Sometimes, I surprise myself. Like the other day I was watering my plants and could not stop my own tears that rolled down without giving me any inkling of it. It had been a dry spell of months without a single drop of rain. My plants were dying. It made my heart sink a little and even before I could realize, the tears came down. And tonight I am crying again, as it's a heavy downpour. My plants won't have to die. They are my plants even though I didn't bring them. They have been here much before I moved in. The previous tenants had planted them years ago, I'm told by the owner of the house I live in. They were dying out of water. I would water them every second or third day. I could so strongly feel their pain. The dry and peeled-off skins from the water-apple tree carried wrinkles of love it once boasted so proudly. The lush green was long gone turning into neglected and abandoned grey, even charred remains at certain parts of its branches due to scorching heat for days continuously. Tonight it is raining without any inhibition, letting all the pent-up emotions out, and I don't complain at all. Let my plants get drenched and drowned in the rain. With them I shared my tears of pain then and of happiness now. I definitely surprise myself.

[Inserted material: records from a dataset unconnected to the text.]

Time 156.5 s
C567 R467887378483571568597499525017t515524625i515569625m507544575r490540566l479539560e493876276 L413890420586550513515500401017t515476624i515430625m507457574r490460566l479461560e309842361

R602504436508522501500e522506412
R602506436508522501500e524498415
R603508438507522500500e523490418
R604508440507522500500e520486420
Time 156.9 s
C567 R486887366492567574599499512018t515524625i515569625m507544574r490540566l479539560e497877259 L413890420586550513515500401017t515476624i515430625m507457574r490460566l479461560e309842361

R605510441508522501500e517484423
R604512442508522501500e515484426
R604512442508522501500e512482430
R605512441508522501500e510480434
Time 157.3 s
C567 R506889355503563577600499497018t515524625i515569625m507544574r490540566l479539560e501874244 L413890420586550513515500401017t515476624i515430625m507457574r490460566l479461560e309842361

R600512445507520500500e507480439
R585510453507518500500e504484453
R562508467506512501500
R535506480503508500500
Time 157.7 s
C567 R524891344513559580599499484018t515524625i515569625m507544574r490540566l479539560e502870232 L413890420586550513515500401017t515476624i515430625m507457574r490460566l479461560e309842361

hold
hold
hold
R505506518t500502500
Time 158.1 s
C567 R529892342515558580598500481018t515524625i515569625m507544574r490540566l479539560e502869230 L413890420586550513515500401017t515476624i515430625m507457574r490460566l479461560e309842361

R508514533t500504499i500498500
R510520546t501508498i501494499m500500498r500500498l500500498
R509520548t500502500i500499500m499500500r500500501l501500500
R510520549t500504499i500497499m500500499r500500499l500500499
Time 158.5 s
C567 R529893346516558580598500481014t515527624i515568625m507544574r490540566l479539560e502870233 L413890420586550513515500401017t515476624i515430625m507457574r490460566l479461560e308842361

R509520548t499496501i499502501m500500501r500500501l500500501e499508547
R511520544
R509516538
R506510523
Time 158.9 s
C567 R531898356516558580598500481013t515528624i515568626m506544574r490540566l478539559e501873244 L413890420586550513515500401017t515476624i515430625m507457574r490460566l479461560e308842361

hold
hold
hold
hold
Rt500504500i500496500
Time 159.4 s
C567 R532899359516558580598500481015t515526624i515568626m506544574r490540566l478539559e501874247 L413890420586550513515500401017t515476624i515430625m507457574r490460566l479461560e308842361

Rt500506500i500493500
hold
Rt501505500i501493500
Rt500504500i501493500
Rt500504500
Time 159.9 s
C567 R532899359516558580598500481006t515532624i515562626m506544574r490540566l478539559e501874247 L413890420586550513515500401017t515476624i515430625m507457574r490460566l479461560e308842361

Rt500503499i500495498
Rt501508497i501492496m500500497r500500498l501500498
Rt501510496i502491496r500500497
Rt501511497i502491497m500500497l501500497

At times I do talk to the speechless trees, hillocks on my way to work. In fact, I do that twice every single day. I do feel a connection there. Like the one I felt with the dead remains of a stray dog lying lifeless near the junction. Dead animals on the road are not burried or removed here. They are left there until the remains dry out, turn into ashes and disappear. I could feel the large lump within at the sight. Where do their souls go? Maybe they roam around the greens, or stay near their abandoned bodies to guard. How painful that could be! The dead dog's sight on the highway junction would make me feel its pain every time I crossed it. Slowly, my pain disappeared turning into a silent smile. I started greeting it every passing day trying to comfort its soul that there is at least someone in this world who thought of you today, at this moment. I would always say Hi with a smile to the remains. I began to feel that connection with its invisible soul. Not that I believe in the weird stuff of the other world or whatsoever to name it, but for the simple fact that this animal did have a life before it got killed, maybe hit by some trucks or speeding cars at night. It obviously had a life. Maybe it had a family too. And now it's gone. Somehow, it's so similar to what humans do and have. And so the connection. Months after I felt that connection and familiarity, the dry spell began and so did the days of no rain and only a boiling sun. It further dried up the remains of that dead stray dog. I could see ashes of it soon. And then one fine morning the junction welcomed me with a clean road as if nothing ever existed there. The ashes were gone. The charred remains of the dead dog disappeared. That conenction was gone. I don't know what would have happened to that invisible soul but it made me feel that lump within again. Maybe I missed seeing it and was trying to get used to an empty junction. Was it weird? I don't think so.

It is very humane to feel all of such connections. We humans do experience the same feelings about life and after-life. Such experiences evoke similar strings of connections within. So I find all of it very normal, ordinary and yet so wonderful, amazing. The realization that I could strongly feel such connections in my heart is what makes it so extraordinary. I am not a great vision to others but to my own self, that realization makes my being stand apart from anyone else and thus making an extraordinary image of my individuality - something which makes me bow humbly to my own self in respect. That feeling is extraordinary. That surprise is enriching. Amd I wish earnestly to keep that spirit within and nurture it to be even better than now. Amen.